Question

FastQC of small rna-seq

0

Entering edit mode

9.3 years ago

marcon ▴ 10

Hello,

Recently I received some small rna-seq data to analyze. Since I have never worked with small rna-seq data I'm a bit lost with fastQC quality control results before and after adaptor trimming.

First is per base sequence content is a mess. I'm not sure if it's normal in small rna-seq but it fails on the test pretty hard.

Second GC content is very strange. Before trimming this graph is peaking at same position than the theoretical distribution. But after trimming it's showing two peaks around 58% (theoretical peak) and 78%, I have never seen this before.

Third is sequence length distribution, before adaptor/quality trimming it's normal with all sequences around 76 bp. However after trimming my sequences ranges from 20 to 76, peaking around 20 and 33. Usually in normal RNA-seq data I do not notice a huge change in length distribution like this.

Finally, I have a lot of duplication and over-represented sequences even after adaptor trimming (around 95% of the sequences had adaptors).

From my research I read that fastQC metrics are not very good for small rna-seq thus I should not worry too much about it. Buy my question is, to which point I should not worry? I would like some insight from people that work with small rna-seq datasets.Thanks in advance.

fastQC miRNA sRNA rna-seq • 5.9k views

ADD COMMENT • link updated 2.7 years ago by Ram 45k • written 9.3 years ago by marcon ▴ 10

0

Entering edit mode

HI Marcon-

Were you able to sort this thing out? I recently got some small rnaseq data too. I saw there was duplication as well as primer sequence overrepresented. I ma using mirdeep2 for analysis but before that I wanted to make sure that the data looks good.

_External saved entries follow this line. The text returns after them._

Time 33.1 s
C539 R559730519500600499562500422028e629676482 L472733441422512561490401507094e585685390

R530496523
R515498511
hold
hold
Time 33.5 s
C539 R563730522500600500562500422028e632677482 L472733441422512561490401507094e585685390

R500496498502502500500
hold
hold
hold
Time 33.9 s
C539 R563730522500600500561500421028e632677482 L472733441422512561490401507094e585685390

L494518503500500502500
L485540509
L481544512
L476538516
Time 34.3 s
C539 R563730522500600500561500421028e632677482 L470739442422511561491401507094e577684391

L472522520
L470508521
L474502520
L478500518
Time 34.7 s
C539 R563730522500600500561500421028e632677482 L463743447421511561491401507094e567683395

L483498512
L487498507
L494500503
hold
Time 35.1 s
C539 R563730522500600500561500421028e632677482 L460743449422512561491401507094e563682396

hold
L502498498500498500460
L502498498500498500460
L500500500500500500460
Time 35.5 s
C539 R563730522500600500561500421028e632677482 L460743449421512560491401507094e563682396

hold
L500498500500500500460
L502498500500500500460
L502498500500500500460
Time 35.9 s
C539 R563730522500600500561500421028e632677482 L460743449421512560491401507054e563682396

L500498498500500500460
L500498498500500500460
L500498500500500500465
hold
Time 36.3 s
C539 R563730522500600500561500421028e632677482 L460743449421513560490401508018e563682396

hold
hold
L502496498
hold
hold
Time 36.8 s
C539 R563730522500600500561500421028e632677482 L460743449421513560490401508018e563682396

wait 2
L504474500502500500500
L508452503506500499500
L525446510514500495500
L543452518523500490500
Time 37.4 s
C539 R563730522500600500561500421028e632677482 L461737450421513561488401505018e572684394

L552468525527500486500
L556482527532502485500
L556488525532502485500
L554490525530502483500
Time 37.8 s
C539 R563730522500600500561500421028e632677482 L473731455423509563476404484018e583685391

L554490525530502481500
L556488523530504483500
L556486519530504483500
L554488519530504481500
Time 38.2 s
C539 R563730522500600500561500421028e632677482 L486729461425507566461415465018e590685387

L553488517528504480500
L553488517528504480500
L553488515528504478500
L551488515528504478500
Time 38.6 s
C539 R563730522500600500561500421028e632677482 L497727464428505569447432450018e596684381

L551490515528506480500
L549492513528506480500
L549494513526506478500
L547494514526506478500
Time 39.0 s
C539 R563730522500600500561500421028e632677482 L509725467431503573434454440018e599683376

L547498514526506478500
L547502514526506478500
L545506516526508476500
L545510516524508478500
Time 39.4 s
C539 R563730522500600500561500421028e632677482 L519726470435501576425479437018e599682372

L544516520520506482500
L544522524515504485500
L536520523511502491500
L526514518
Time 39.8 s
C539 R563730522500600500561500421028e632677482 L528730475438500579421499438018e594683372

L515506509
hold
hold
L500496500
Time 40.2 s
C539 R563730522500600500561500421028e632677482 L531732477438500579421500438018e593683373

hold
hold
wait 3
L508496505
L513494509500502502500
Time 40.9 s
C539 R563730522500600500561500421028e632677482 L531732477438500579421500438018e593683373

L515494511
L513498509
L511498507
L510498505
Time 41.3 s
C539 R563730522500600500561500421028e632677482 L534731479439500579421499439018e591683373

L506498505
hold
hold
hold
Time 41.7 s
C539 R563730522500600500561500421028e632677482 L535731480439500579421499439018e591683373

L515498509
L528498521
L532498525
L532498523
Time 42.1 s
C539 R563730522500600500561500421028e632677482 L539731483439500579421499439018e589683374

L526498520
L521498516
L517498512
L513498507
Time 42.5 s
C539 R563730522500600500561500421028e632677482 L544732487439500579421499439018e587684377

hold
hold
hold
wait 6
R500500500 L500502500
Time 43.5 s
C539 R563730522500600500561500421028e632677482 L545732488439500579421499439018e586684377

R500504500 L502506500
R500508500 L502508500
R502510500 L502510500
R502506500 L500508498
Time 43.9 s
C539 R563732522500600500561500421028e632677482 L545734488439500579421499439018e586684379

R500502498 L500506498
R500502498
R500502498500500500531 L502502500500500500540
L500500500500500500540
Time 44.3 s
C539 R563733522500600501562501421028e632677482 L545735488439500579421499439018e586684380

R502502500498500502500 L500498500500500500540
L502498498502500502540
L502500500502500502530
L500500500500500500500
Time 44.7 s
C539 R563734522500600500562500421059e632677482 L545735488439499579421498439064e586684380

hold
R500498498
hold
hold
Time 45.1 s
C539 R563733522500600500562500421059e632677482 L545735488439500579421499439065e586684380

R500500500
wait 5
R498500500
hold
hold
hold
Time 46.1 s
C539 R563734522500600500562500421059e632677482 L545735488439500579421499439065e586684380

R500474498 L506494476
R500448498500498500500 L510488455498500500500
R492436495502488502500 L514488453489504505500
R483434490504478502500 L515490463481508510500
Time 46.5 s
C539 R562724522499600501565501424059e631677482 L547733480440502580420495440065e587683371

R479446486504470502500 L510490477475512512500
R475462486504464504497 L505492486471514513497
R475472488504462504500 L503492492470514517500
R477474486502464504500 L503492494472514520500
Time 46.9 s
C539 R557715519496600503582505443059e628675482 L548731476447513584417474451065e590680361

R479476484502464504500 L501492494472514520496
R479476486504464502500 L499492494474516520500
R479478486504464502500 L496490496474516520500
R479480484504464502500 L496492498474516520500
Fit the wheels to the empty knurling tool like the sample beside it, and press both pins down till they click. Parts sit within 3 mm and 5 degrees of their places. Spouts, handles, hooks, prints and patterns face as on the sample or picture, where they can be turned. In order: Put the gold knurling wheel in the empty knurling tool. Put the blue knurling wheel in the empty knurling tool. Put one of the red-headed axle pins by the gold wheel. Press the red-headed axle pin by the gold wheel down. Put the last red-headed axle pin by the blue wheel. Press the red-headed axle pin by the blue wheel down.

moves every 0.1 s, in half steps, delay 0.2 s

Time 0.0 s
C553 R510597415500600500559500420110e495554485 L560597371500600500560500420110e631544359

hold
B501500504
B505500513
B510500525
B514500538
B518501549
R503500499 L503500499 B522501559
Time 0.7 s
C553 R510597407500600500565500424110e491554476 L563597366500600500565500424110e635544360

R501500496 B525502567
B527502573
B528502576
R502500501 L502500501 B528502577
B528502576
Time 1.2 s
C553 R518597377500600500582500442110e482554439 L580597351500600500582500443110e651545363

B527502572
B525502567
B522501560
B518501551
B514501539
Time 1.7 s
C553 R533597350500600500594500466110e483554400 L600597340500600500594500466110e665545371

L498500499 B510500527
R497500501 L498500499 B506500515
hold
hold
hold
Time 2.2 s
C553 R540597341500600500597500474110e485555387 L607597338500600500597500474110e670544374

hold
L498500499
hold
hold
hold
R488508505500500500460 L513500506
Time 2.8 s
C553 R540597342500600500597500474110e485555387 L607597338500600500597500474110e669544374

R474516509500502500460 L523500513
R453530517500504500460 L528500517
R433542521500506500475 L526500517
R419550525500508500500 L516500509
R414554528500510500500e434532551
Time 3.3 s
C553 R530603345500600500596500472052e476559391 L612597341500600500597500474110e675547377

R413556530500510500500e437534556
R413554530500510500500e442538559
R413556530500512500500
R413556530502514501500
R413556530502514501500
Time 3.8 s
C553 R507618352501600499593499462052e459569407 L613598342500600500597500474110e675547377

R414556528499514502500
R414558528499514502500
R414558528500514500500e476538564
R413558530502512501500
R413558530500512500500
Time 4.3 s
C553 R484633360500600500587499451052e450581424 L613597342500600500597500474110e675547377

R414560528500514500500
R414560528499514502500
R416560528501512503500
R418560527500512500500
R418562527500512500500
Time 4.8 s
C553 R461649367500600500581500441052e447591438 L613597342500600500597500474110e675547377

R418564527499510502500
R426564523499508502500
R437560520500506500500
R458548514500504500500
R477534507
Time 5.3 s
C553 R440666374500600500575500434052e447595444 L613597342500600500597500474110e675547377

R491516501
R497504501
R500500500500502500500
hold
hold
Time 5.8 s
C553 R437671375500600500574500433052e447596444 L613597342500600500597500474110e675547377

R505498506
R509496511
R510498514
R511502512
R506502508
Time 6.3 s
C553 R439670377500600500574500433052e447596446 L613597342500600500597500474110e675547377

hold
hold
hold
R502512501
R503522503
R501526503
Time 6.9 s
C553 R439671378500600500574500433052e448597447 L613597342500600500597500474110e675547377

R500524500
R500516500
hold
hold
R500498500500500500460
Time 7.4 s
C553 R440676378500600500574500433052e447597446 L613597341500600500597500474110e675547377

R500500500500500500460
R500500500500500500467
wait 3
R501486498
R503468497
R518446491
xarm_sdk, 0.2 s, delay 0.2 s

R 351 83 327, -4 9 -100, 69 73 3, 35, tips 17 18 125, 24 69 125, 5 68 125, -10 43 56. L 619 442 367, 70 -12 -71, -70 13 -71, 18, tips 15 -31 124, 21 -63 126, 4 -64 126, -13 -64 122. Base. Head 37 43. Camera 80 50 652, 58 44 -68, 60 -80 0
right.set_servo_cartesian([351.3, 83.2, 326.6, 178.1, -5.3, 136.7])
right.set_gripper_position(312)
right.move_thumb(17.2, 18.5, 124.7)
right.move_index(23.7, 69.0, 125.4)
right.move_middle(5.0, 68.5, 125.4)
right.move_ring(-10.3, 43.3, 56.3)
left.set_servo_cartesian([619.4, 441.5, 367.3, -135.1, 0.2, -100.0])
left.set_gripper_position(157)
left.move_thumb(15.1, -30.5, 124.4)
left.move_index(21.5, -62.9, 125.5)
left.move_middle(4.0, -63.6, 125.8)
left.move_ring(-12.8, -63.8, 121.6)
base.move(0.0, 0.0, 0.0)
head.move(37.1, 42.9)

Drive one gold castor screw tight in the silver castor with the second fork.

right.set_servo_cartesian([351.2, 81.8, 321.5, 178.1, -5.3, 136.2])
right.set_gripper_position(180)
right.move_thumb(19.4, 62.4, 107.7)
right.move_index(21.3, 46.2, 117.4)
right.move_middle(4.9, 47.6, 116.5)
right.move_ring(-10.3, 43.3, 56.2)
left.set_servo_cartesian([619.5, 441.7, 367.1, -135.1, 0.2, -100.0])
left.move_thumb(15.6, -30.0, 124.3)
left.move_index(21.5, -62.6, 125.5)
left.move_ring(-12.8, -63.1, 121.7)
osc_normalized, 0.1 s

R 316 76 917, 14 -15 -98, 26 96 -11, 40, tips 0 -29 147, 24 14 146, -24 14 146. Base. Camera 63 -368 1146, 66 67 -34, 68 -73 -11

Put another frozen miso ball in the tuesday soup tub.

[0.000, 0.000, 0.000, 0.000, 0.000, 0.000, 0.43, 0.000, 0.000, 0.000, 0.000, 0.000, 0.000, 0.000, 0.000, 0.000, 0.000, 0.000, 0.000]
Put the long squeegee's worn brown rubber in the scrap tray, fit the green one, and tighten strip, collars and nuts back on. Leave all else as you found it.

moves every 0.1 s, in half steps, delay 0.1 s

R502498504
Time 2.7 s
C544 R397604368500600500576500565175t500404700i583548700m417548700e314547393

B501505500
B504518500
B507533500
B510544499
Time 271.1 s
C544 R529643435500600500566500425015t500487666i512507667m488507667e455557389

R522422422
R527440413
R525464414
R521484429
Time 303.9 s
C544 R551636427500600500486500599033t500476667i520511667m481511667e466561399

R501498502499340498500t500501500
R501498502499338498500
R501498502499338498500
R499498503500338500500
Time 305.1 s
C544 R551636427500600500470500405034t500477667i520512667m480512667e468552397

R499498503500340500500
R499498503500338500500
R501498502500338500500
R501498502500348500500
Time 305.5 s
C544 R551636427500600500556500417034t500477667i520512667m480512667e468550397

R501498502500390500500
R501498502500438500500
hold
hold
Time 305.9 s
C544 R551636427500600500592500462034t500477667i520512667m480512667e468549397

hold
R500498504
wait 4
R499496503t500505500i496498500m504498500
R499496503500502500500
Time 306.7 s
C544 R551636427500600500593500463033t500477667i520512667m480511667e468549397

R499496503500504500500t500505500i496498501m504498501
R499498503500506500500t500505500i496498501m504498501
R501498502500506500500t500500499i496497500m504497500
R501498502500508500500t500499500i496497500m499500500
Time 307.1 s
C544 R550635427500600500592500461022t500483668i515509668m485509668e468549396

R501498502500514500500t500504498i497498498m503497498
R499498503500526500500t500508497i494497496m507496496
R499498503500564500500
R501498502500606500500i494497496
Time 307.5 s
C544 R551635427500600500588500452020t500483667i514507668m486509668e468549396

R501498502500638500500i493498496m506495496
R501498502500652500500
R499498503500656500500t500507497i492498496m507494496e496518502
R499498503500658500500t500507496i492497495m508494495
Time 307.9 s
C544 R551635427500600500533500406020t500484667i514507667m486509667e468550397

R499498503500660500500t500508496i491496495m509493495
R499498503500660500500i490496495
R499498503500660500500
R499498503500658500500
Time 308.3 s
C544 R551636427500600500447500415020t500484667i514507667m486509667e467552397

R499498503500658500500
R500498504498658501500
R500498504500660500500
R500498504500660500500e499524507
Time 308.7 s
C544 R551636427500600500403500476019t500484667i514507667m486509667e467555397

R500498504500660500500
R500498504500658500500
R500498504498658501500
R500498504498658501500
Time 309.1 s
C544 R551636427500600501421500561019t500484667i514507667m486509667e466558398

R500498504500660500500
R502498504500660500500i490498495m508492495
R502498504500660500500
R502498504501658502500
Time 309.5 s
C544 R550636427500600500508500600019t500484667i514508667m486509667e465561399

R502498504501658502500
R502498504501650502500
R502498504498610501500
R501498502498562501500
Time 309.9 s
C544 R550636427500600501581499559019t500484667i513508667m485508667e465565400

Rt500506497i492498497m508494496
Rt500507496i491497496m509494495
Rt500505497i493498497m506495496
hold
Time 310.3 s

I am looking at 1 sample by using cutadapt (and removing sequences shorter than 15) Although there is a good peak around 22-23 length; there is a smaller peak at 74-75-(should i remove this?) per base quality drops after position 36

and the kmer content has someoverrepresented kmer at 47-50 and 62-69.

Please if anyone knows what it means and what can be done? Please let me know!

Thanks in advance!! Mamta

ADD REPLY • link 9.1 years ago by datanerd ▴ 520

Ram · Answer 1 · 2016-01-09

FastQC gives number of bases that are similar to adapter sequences, which is normally about 25 to 30 nucleotides of adapter sequences. As your sequence is 75 bases, it may be even longer adapter sequences. Fetch those adapter sequences and trim those using trimmomatic (or other tools), and you have your sequences. As it is small RNA library, you may want to take only those sequences, that are between 18-35 nt long, or something around that range, you might have better idea if you have prepared library. The problems you mentioned about duplication and GC content are generally common in small RNA libraries.